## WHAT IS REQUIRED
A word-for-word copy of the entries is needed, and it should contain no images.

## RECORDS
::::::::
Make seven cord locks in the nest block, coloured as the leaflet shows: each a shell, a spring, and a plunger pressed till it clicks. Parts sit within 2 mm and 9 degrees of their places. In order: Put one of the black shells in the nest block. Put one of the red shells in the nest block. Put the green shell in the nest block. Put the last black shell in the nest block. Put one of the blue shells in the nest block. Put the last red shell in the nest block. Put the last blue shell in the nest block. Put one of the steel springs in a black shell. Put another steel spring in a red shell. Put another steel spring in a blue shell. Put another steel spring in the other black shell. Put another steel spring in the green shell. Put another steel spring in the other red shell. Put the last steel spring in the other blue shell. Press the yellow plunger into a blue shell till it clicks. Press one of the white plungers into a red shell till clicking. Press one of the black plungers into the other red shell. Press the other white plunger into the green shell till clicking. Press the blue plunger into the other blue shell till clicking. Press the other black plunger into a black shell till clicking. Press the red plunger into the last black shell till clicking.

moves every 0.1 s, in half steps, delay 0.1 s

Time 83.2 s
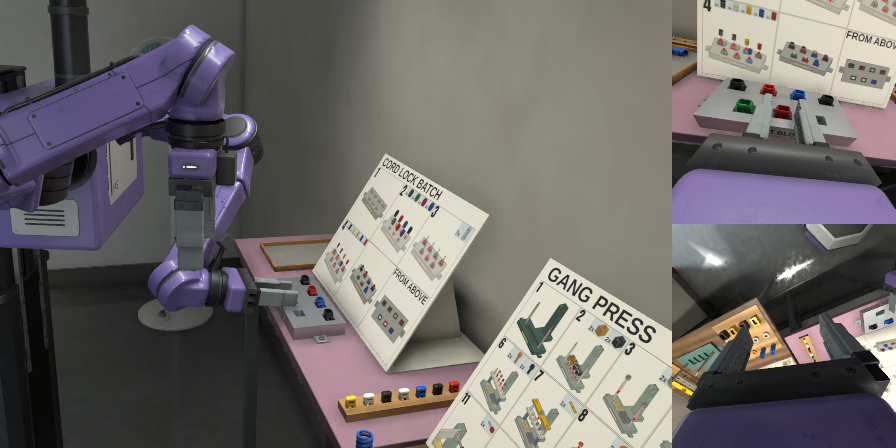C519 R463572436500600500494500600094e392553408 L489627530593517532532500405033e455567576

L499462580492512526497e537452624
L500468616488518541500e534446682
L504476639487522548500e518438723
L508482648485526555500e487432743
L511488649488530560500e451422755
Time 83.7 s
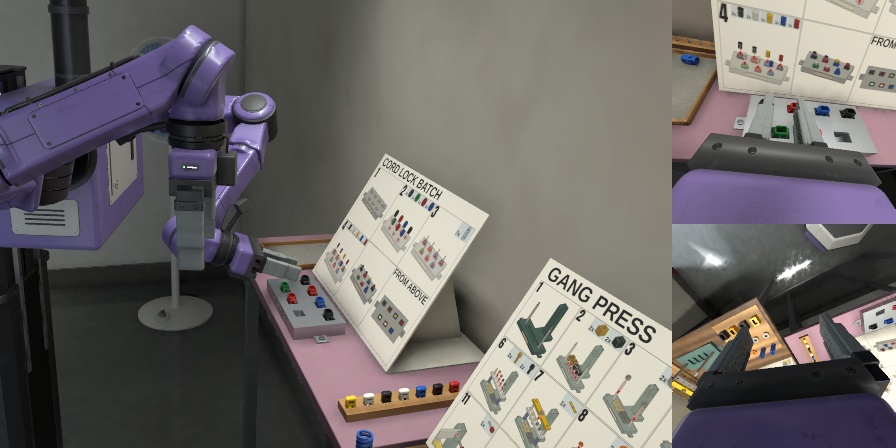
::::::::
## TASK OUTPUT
Make seven cord locks in the nest block, coloured as the leaflet shows: each a shell, a spring, and a plunger pressed till it clicks. Parts sit within 2 mm and 9 degrees of their places. In order: Put one of the black shells in the nest block. Put one of the red shells in the nest block. Put the green shell in the nest block. Put the last black shell in the nest block. Put one of the blue shells in the nest block. Put the last red shell in the nest block. Put the last blue shell in the nest block. Put one of the steel springs in a black shell. Put another steel spring in a red shell. Put another steel spring in a blue shell. Put another steel spring in the other black shell. Put another steel spring in the green shell. Put another steel spring in the other red shell. Put the last steel spring in the other blue shell. Press the yellow plunger into a blue shell till it clicks. Press one of the white plungers into a red shell till clicking. Press one of the black plungers into the other red shell. Press the other white plunger into the green shell till clicking. Press the blue plunger into the other blue shell till clicking. Press the other black plunger into a black shell till clicking. Press the red plunger into the last black shell till clicking.

moves every 0.1 s, in half steps, delay 0.1 s

Time 83.2 s
C519 R463572436500600500494500600094e392553408 L489627530593517532532500405033e455567576

L499462580492512526497e537452624
L500468616488518541500e534446682
L504476639487522548500e518438723
L508482648485526555500e487432743
L511488649488530560500e451422755
Time 83.7 s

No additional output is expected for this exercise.